The uniformity was deliberate. It made distribution easier, but more importantly, it stripped residents of their individuality. Contemporary observers recognized this. One described the workhouse coat as “a slothful, degrading badge.” Another wrote that “no humiliation is felt more deeply” than the sordid uniformity of clothing that seemed designed to “mark them off from the nobler poverty that chooses to go free.” The uniform made poorhouse residents instantly recognizable in public, branding them with their status. Some officials defended the practice by arguing it prevented resentment between residents who had private clothing and those who did not, but the social stigma was impossible to ignore.
Medical Care Inside the Walls
Poorhouses served as de facto hospitals for the poor, but the quality of care was grim for much of the century. Nursing duties were typically performed by elderly female inmates, many of whom could not read, were deaf or visually impaired, and had no medical training whatsoever. Their pay was negligible. Doctors assigned to workhouses operated under tight budgets, and both physician and patient were, as one contemporary put it, “alike the objects of a pinching parsimony.”
The conditions for sick and elderly residents drew especially sharp criticism. One observer described the fate of infirm inmates in crowded workhouses as “lamentable in the extreme,” noting they led lives “like that of a vegetable, were it not that it preserves the doubtful privilege of sensibility to pain and mental misery.” The editor of the medical journal The Lancet called workhouses “the antechambers of the grave.” Some reformers argued that if all the infirm were properly treated, a large percentage would recover, but the resources were never made available.

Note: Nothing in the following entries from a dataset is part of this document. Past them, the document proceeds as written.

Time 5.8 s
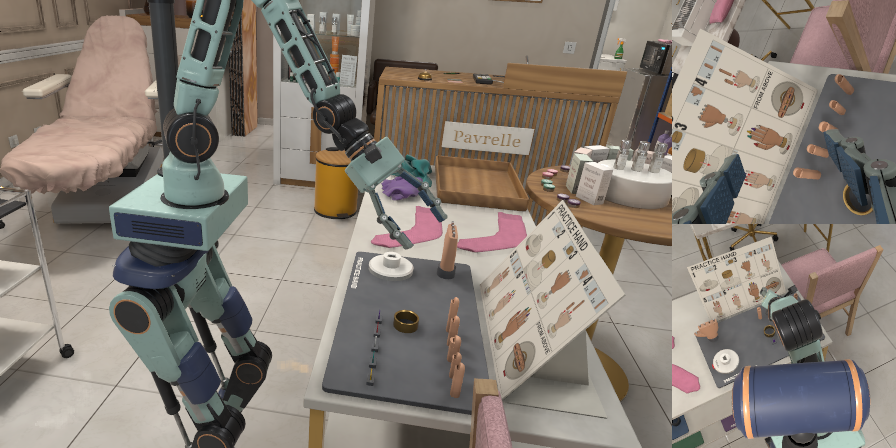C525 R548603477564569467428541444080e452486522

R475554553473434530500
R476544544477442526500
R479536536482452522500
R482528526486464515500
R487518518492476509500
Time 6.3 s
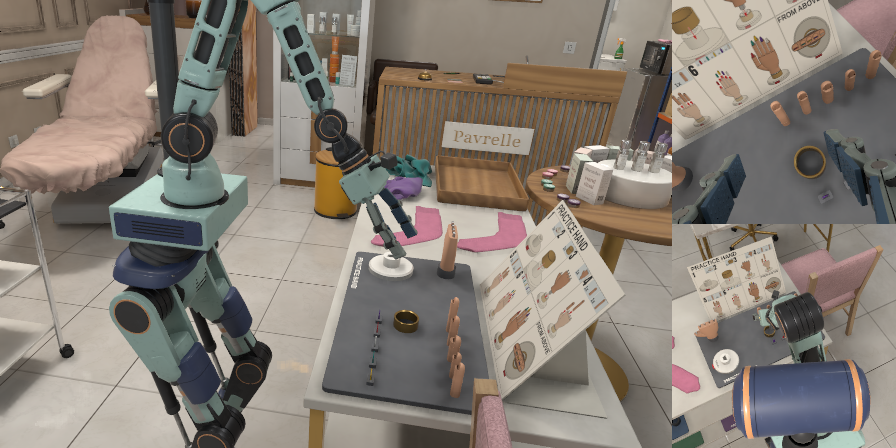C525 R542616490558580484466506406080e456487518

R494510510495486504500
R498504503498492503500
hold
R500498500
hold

Conditions did improve toward the end of the century. By the 1880s, many unions began employing trained nurses, and infirmary wings became somewhat more professionalized. But for most of the 1800s, entering a poorhouse while sick or elderly was a bleak prospect with little hope of meaningful medical attention.
The American Poorhouse
While the English workhouse system operated under a national legal framework, American poorhouses (also called almshouses) were managed entirely at the local level, which meant conditions varied wildly from one county to the next. Some were reasonably well-maintained farms where residents worked the land. Others were neglected, overcrowded facilities where the mentally ill, the elderly, orphans, and alcoholics were all housed together with little distinction or specialized care.
The same philosophy of deterrence applied on both sides of the Atlantic. American poorhouses were meant to be unpleasant enough to discourage dependency. And like their English counterparts, they gradually became warehouses for the elderly as children, the mentally ill, and other groups were moved into separate institutions over the course of the century. The American poorhouse system persisted in various forms until the Social Security Act of 1935 created federal old-age pensions, finally giving elderly Americans an alternative to institutional poverty.